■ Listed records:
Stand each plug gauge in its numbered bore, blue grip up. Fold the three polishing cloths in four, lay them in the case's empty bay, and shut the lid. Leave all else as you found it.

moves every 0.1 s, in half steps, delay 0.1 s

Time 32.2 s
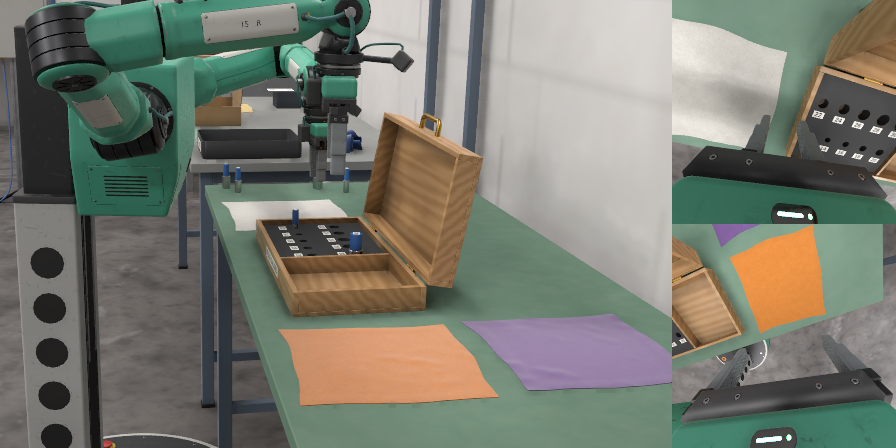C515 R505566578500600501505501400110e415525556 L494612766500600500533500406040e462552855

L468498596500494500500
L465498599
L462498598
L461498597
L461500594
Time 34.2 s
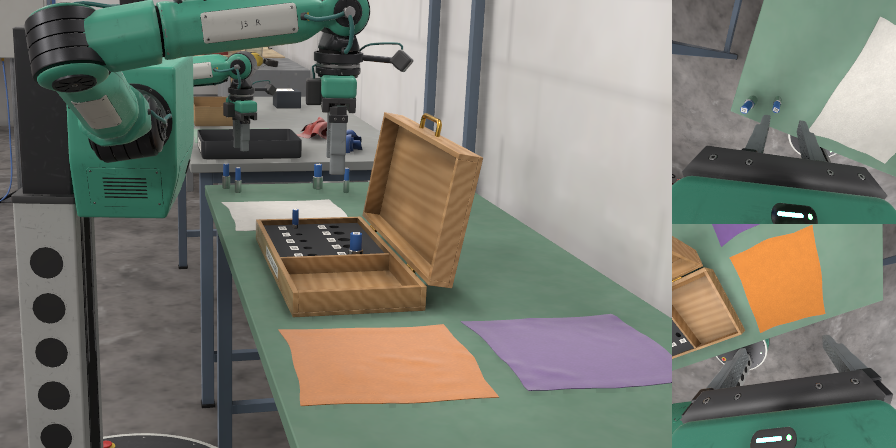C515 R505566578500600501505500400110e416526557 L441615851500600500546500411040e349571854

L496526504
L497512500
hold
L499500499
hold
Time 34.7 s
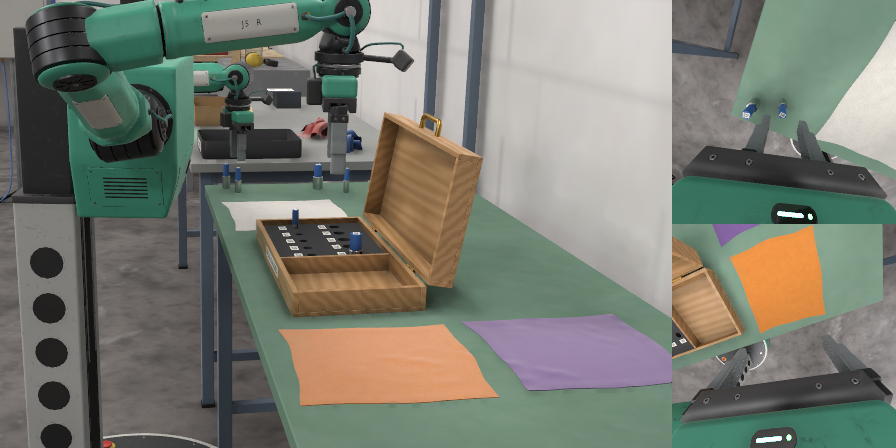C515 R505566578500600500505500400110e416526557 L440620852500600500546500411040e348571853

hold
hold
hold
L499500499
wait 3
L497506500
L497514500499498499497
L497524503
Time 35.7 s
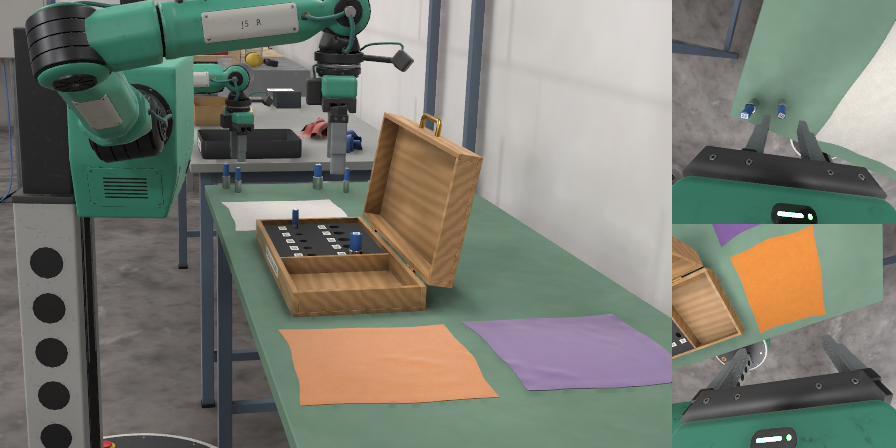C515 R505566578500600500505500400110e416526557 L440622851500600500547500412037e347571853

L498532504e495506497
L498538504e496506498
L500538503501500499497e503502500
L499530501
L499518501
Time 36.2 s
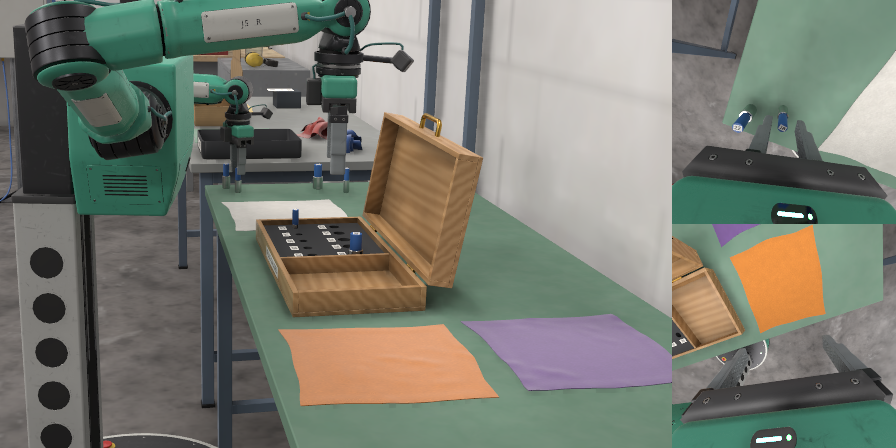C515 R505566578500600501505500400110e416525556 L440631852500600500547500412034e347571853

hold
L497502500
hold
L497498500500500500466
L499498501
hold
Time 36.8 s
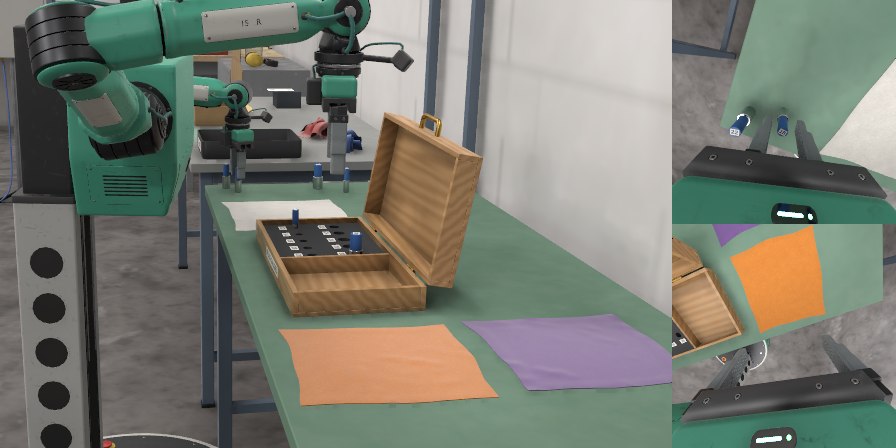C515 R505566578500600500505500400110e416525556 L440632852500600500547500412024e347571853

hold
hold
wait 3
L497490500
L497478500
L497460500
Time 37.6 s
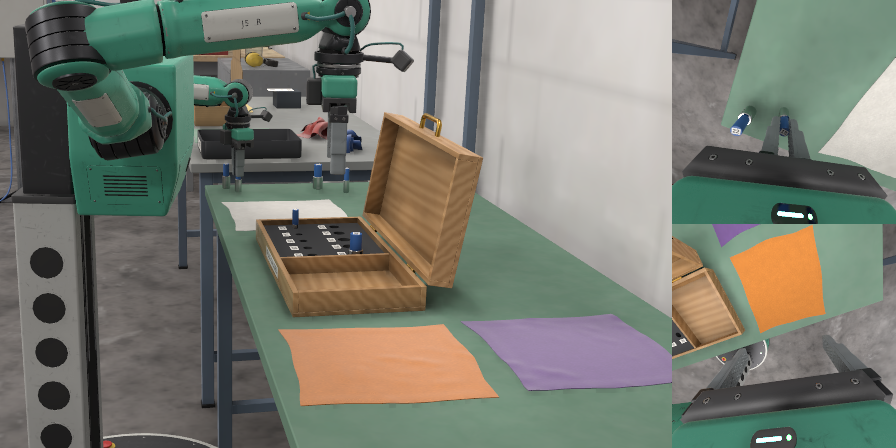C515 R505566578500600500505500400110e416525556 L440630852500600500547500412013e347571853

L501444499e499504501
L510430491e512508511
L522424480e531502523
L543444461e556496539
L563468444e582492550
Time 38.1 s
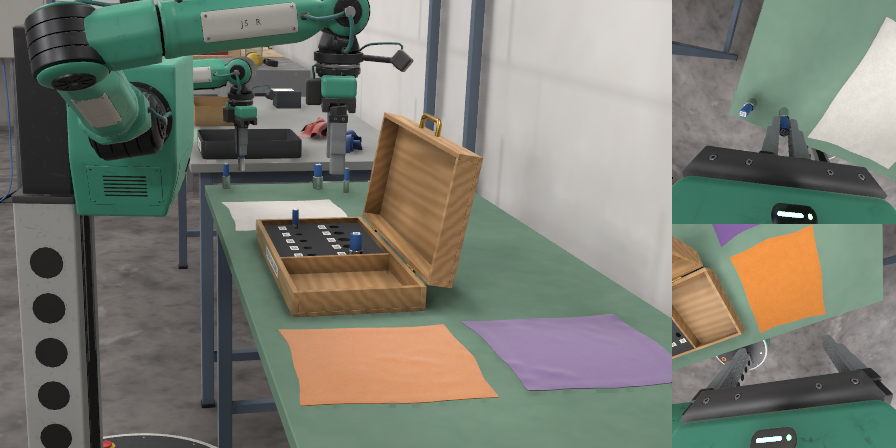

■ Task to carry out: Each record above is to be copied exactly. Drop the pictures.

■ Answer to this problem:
Stand each plug gauge in its numbered bore, blue grip up. Fold the three polishing cloths in four, lay them in the case's empty bay, and shut the lid. Leave all else as you found it.

moves every 0.1 s, in half steps, delay 0.1 s

Time 32.2 s
C515 R505566578500600501505501400110e415525556 L494612766500600500533500406040e462552855

L468498596500494500500
L465498599
L462498598
L461498597
L461500594
Time 34.2 s
C515 R505566578500600501505500400110e416526557 L441615851500600500546500411040e349571854

L496526504
L497512500
hold
L499500499
hold
Time 34.7 s
C515 R505566578500600500505500400110e416526557 L440620852500600500546500411040e348571853

hold
hold
hold
L499500499
wait 3
L497506500
L497514500499498499497
L497524503
Time 35.7 s
C515 R505566578500600500505500400110e416526557 L440622851500600500547500412037e347571853

L498532504e495506497
L498538504e496506498
L500538503501500499497e503502500
L499530501
L499518501
Time 36.2 s
C515 R505566578500600501505500400110e416525556 L440631852500600500547500412034e347571853

hold
L497502500
hold
L497498500500500500466
L499498501
hold
Time 36.8 s
C515 R505566578500600500505500400110e416525556 L440632852500600500547500412024e347571853

hold
hold
wait 3
L497490500
L497478500
L497460500
Time 37.6 s
C515 R505566578500600500505500400110e416525556 L440630852500600500547500412013e347571853

L501444499e499504501
L510430491e512508511
L522424480e531502523
L543444461e556496539
L563468444e582492550
Time 38.1 s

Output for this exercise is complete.